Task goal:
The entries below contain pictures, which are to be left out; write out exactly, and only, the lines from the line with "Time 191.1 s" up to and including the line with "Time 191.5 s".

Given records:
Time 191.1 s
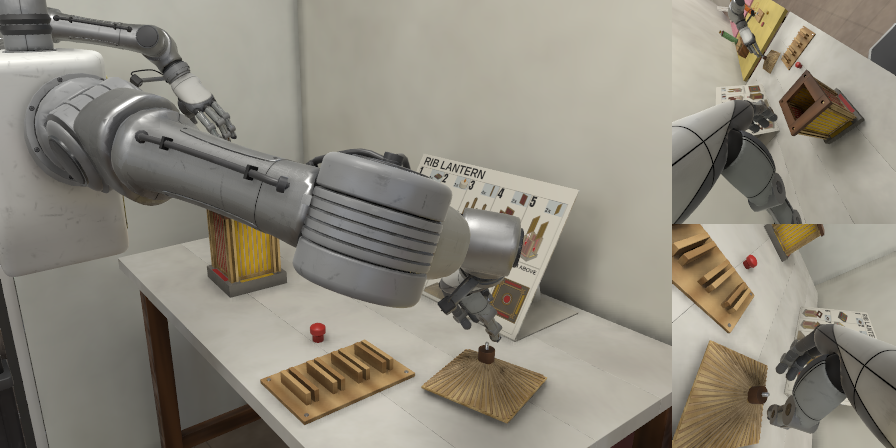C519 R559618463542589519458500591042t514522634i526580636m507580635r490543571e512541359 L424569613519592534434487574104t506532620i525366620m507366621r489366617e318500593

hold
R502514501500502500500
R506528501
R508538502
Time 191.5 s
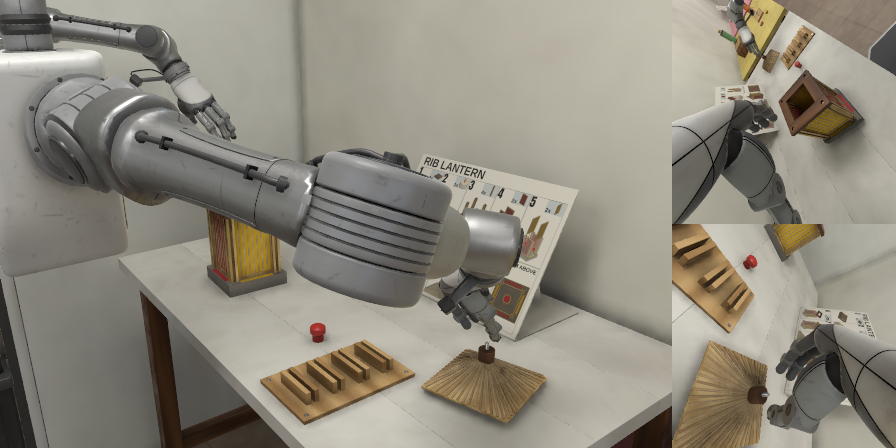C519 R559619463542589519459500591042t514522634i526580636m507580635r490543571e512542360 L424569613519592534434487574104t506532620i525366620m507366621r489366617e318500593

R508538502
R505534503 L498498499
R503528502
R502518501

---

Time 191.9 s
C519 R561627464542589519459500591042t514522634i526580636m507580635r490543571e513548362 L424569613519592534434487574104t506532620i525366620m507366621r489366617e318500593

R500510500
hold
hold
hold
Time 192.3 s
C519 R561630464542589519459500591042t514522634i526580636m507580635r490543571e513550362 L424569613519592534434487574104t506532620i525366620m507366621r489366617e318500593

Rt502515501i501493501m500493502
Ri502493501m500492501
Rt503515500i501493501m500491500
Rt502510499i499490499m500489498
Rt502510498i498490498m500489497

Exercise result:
Time 191.1 s
C519 R559618463542589519458500591042t514522634i526580636m507580635r490543571e512541359 L424569613519592534434487574104t506532620i525366620m507366621r489366617e318500593

hold
R502514501500502500500
R506528501
R508538502
Time 191.5 s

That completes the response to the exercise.